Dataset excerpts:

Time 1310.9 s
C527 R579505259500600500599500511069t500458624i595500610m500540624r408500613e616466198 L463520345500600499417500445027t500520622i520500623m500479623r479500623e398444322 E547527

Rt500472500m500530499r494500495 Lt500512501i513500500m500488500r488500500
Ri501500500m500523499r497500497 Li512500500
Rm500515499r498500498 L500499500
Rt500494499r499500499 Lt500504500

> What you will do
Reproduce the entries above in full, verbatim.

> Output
Time 1310.9 s
C527 R579505259500600500599500511069t500458624i595500610m500540624r408500613e616466198 L463520345500600499417500445027t500520622i520500623m500479623r479500623e398444322 E547527

Rt500472500m500530499r494500495 Lt500512501i513500500m500488500r488500500
Ri501500500m500523499r497500497 Li512500500
Rm500515499r498500498 L500499500
Rt500494499r499500499 Lt500504500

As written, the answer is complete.